THE HAPPIEST TEACHER ON EARTH


Every morning, he stopped under the banyan tree before the school gates and drew the cloak around him. It had no sheen, no swirling theatrics; from a distance, it looked like a drab raincoat—something a mischievous uncle might wear to a funeral. But once it was on, he vanished, as neat as a coin dropped into a magician’s fist. He walked the corridors this way, brushing past bulletin boards with their half-detached staples, the wilted posters promising spirit and teamwork. He floated down the stairs like a rumor. In the cafeteria, he slipped unnoticed between the clatter of trays, the smell of oil too long reheated, and the official smiles of administrators rehearsing the day’s slogans. Pilfering a few pieces of pastry under his cloak, he entered the lift and stood in the corner like a dried mushroom—shrunk, inconspicuous, not to be felt by anyone.

It was not fear that drove him under the cloak, but practicality. If they saw him, they would remember. The summonses would follow: the subcommittee on extracurriculars, the emergency task force on vertical alignment, and strategic roundtables with a mission but no vision. All so solemn, all so hollow.
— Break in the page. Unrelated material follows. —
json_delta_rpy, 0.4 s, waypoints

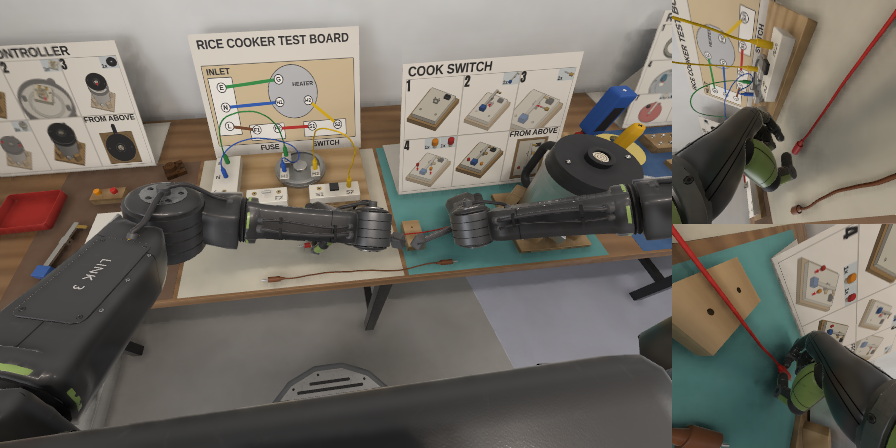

Minutes were taken and distributed as though they were scripture - no one reads them, but everyone knows they are important! Meetings for the sake of meetings, to solve the problems that did not exist before the meeting, to justify the big words “collaboration”, “cooperation”, “measurable”, “success” … He had sat through enough to know that the most urgent conclusions usually collapsed under the weight of their own vagueness. So, he chose absence, a small vanishing act, his one rebellion against the screws and bolts of the education factory.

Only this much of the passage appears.